Sterling was torn over that issue. There was always the hope that the whole ugly story would remain hidden until the real murderer was found. But that possibility was exceedingly slim. Besides, it must be clear from the physical evidence that Monica and Jake had struggled. For that, there had to be a reason. If Jake didn’t offer one, his story wouldn’t hold together.
The attorney wished mightily that he could consult with Jake’s yet-to-be-chosen defense attorney on that crucial issue. But it wasn’t to be. With characteristic firmness, he came to a decision. “You’ll have to tell them about it,” he said. “Your story won’t make sense if you don’t. And it’ll come out anyway. When it does, you’ll be seen as withholding evidence. As for Nate, there’s no way he can pull such a stunt. You’re Kate’s son, whoever your father was. And it was from Kate, not Ben, that you inherited.”
Instead of contacting Detective Rosczak, and working from the bottom up, Sterling went straight to the top. Nels Petersen, the Minneapolis police commissioner, happened to be a personal friend. “I understand your boys want to talk with a client of mine, Jake Fortune, the CEO of Fortune Industries, in connection with the death of Monica Malone,” he said forthrightly when Commissioner Petersen came on the line. “Mr. Fortune admits he visited Miss Malone yesterday evening. Though he had nothing whatever to do with her demise, he realizes the details of his exchange with her might prove helpful…”

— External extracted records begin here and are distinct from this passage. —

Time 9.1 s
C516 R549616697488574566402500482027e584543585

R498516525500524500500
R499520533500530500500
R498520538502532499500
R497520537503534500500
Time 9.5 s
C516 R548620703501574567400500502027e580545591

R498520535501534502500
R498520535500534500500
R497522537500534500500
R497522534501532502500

Jake fretted visibly as Sterling listened to the police commissioner’s reply. The lawyer didn’t bother to enlighten him. “He’s out of town just now, but he’ll be back by dinnertime,” he said at last. “All right if we meet with you and the detectives who are handling the case at the Government Center around 7:30 p.m.? You’ll be there personally, I trust?”

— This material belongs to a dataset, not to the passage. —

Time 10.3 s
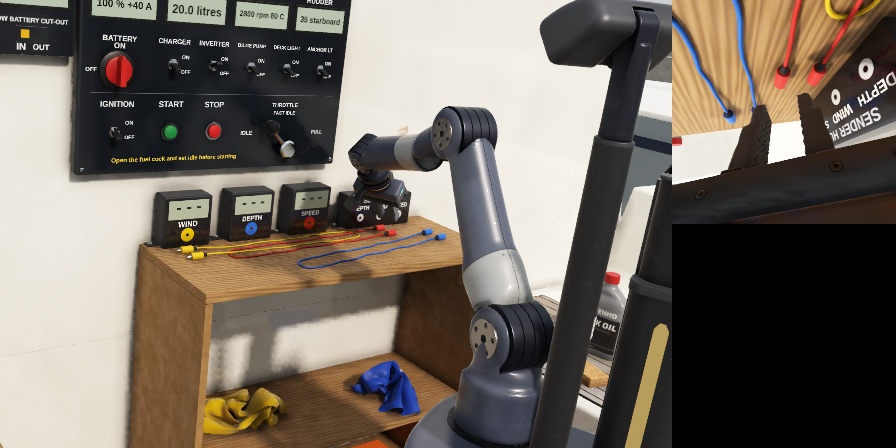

It was a big favor to ask on a Saturday evening, when Commissioner Petersen doubtless had other plans. Yet the man agreed. Now, thought Sterling, all I have to do is drive Jake back to Minneapolis, see to it that he gets a shower, a shave and a hot meal, and help him firm up his story. At times, he reflected, lawyering was a lot like baby-sitting.
Jake’s encounter with the police that evening at the Hennepin County Government Center went as well as could be expected. With Sterling and Commissioner Petersen present, Detective Rosczak and his partner, Detective Harbing, didn’t try any tricky stuff. Yet they were hard-edged, skeptical, persistent. To Jake it felt as if they went over every point of his story a hundred times. Though both detectives seemed surprised, even taken aback, by his admission that Monica Malone had been blackmailing him, neither of them appeared to believe his version of what had taken place.